Psoriasis is an inflammatory skin disease characterized by the hyperproliferative epidermal keratinocytes and significant immune cells infiltration, leading to cytokines production such as IL-1β, TNF-α, IL-23, and IL-17. Recent study highlights the critical role of IL-1β in the induction and activation of pathogenic Th17 and IL-17-producing γδ T cells, contributing to psoriasis. However, the mechanism underlying IL-1β dysregulation in psoriasis pathogenesis is unclear. Autophagy regulates IL-1β production and has a pleiotropic effect on inflammatory disorders. Previous studies showed controversial role of autophagy in psoriasis pathogenesis, either pro-inflammatory in autophagy-deficient keratinocyte or anti-inflammatory in pharmacologically autophagy-promoting macrophages. Thus, the direct role of autophagy and its therapeutic potential in psoriasis remains unclear. We used myeloid cell-specific autophagy-related gene 7 (Atg7)-deficient mice and determined the effect of autophagy deficiency in myeloid cells on neutrophilia and disease pathogenesis in an imiquimod-induced psoriasis mouse model. We then assessed the pathogenic mechanism focusing on immune cells producing IL-1β and IL-17 along with gene expression profiles associated with psoriasis in mouse model and public database on patients. Moreover, therapeutic potential of IL-1β blocking in such context was assessed. We found that autophagy deficiency in myeloid cells exacerbated neutrophilic inflammation and disease pathogenesis in mice with psoriasis. This autophagy-dependent effect was associated with a significant increase in IL-1β production from myeloid cells, particularly macrophages, Cxcl2 expression, and IL-17 A producing T cells including γδ T cells. Supporting this, treatment with systemic IL-1 receptor blocking antibody or topical saccharin, a disaccharide suppressing pro-IL-1β expression, led to the alleviation of neutrophilia and psoriatic skin inflammation linked to autophagy deficiency. The pathophysiological relevance of this finding was supported by dysregulation of autophagy-related genes and their correlation with Th17 cytokines in psoriatic skin lesion from patients with psoriasis. Our results suggest that autophagy dysfunction in myeloid cells, especially macrophages, along with IL-1β dysregulation has a causal role in neutrophilic inflammation and psoriasis pathogenesis.

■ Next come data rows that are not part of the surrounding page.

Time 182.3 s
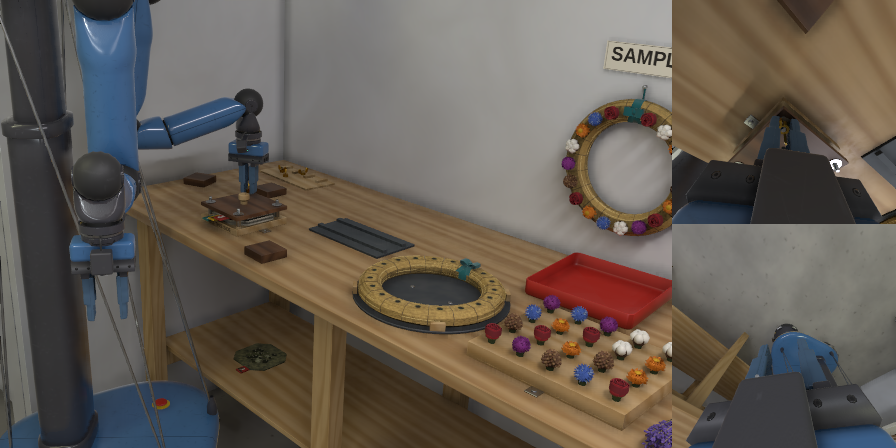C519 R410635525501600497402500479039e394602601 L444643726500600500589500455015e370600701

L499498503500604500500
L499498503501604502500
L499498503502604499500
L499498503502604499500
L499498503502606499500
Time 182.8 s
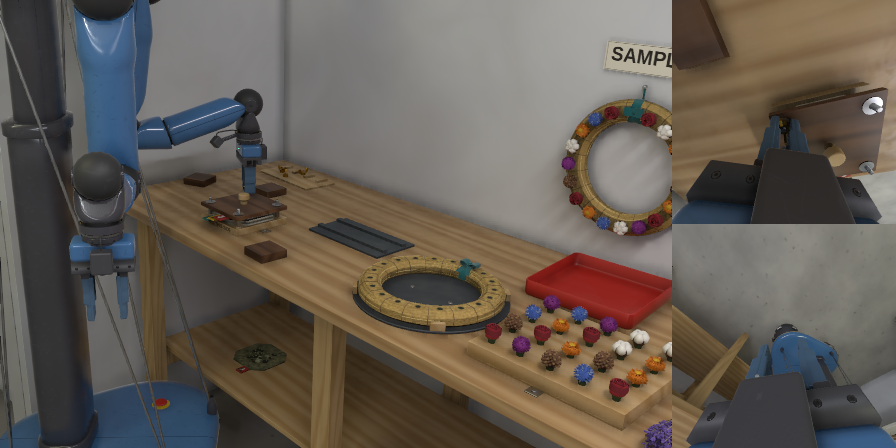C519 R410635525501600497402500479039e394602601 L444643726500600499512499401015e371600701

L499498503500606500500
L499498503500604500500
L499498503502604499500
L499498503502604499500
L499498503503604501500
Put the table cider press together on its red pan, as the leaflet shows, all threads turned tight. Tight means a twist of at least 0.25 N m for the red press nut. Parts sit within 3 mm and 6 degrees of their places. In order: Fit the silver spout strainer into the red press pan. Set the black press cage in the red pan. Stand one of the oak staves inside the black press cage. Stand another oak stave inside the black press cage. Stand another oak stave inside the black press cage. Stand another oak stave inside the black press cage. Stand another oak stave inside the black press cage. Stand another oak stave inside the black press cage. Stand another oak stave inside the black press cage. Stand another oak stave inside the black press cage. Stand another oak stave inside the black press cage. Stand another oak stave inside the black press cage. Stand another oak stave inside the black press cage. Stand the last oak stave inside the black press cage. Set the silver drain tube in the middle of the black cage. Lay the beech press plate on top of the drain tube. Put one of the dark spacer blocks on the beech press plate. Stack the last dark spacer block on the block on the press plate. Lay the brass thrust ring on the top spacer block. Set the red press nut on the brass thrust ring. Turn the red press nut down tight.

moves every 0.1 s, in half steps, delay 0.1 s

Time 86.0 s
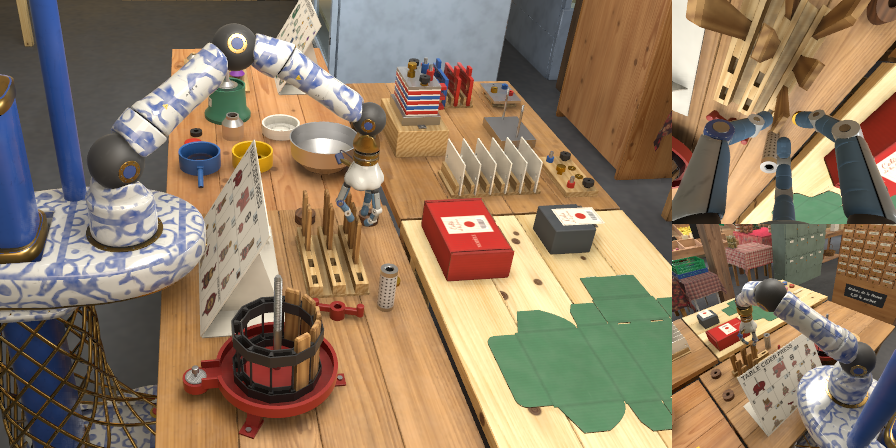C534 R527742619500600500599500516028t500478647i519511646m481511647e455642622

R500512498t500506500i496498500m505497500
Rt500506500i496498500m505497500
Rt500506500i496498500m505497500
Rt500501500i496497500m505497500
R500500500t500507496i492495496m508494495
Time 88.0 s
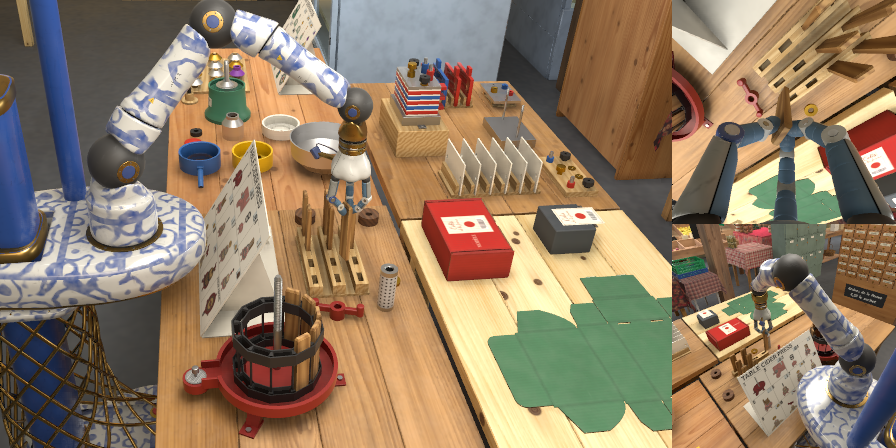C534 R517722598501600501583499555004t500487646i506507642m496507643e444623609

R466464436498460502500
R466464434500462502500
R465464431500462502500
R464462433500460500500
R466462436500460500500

髓系细胞自噬功能受损会通过 IL-1β/CXCL2/ 中性粒细胞轴加重牛皮癣样皮肤炎症
银屑病是一种炎症性皮肤病,其特点是表皮角质细胞过度增生和大量免疫细胞浸润,导致 IL-1β、TNF-α、IL-23 和 IL-17 等细胞因子的产生。最近的研究强调,IL-1β 在诱导和激活致病性 Th17 和产生 IL-17 的 γδ T 细胞中起着关键作用,从而导致银屑病。然而,IL-1β在银屑病发病机制中失调的机制尚不清楚。自噬可调节IL-1β的产生,并对炎症性疾病有多重影响。先前的研究表明,自噬在银屑病发病机制中的作用存在争议,自噬缺陷的角质形成细胞具有促炎作用,而药物自噬促进的巨噬细胞则具有抗炎作用。因此,自噬在银屑病中的直接作用及其治疗潜力仍不清楚。我们利用髓系细胞特异性自噬相关基因 7(Atg7)缺陷小鼠,在咪喹莫特诱导的银屑病小鼠模型中测定了髓系细胞自噬缺陷对中性粒细胞增多和疾病发病机制的影响。然后,我们评估了致病机制,重点是产生 IL-1β 和 IL-17 的免疫细胞,以及小鼠模型和患者公共数据库中与银屑病相关的基因表达谱。此外,还评估了在这种情况下阻断 IL-1β 的治疗潜力。我们发现,髓系细胞中自噬功能的缺乏会加剧银屑病小鼠的中性粒细胞炎症和疾病发病机制。这种自噬依赖效应与髓系细胞(尤其是巨噬细胞)产生的IL-1β显著增加、Cxcl2表达以及包括γδT细胞在内的产生IL-17 A的T细胞有关。为此,全身使用 IL-1 受体阻断抗体或局部使用糖精(一种抑制促 IL-1β 表达的双糖)治疗后,与自噬缺陷有关的中性粒细胞增多和银屑病皮肤炎症得到了缓解。银屑病患者银屑病皮损中自噬相关基因的失调及其与 Th17 细胞因子的相关性支持了这一发现的病理生理学意义。我们的研究结果表明,髓系细胞(尤其是巨噬细胞)的自噬功能障碍以及IL-1β失调在中性粒细胞炎症和银屑病发病机制中起着因果作用。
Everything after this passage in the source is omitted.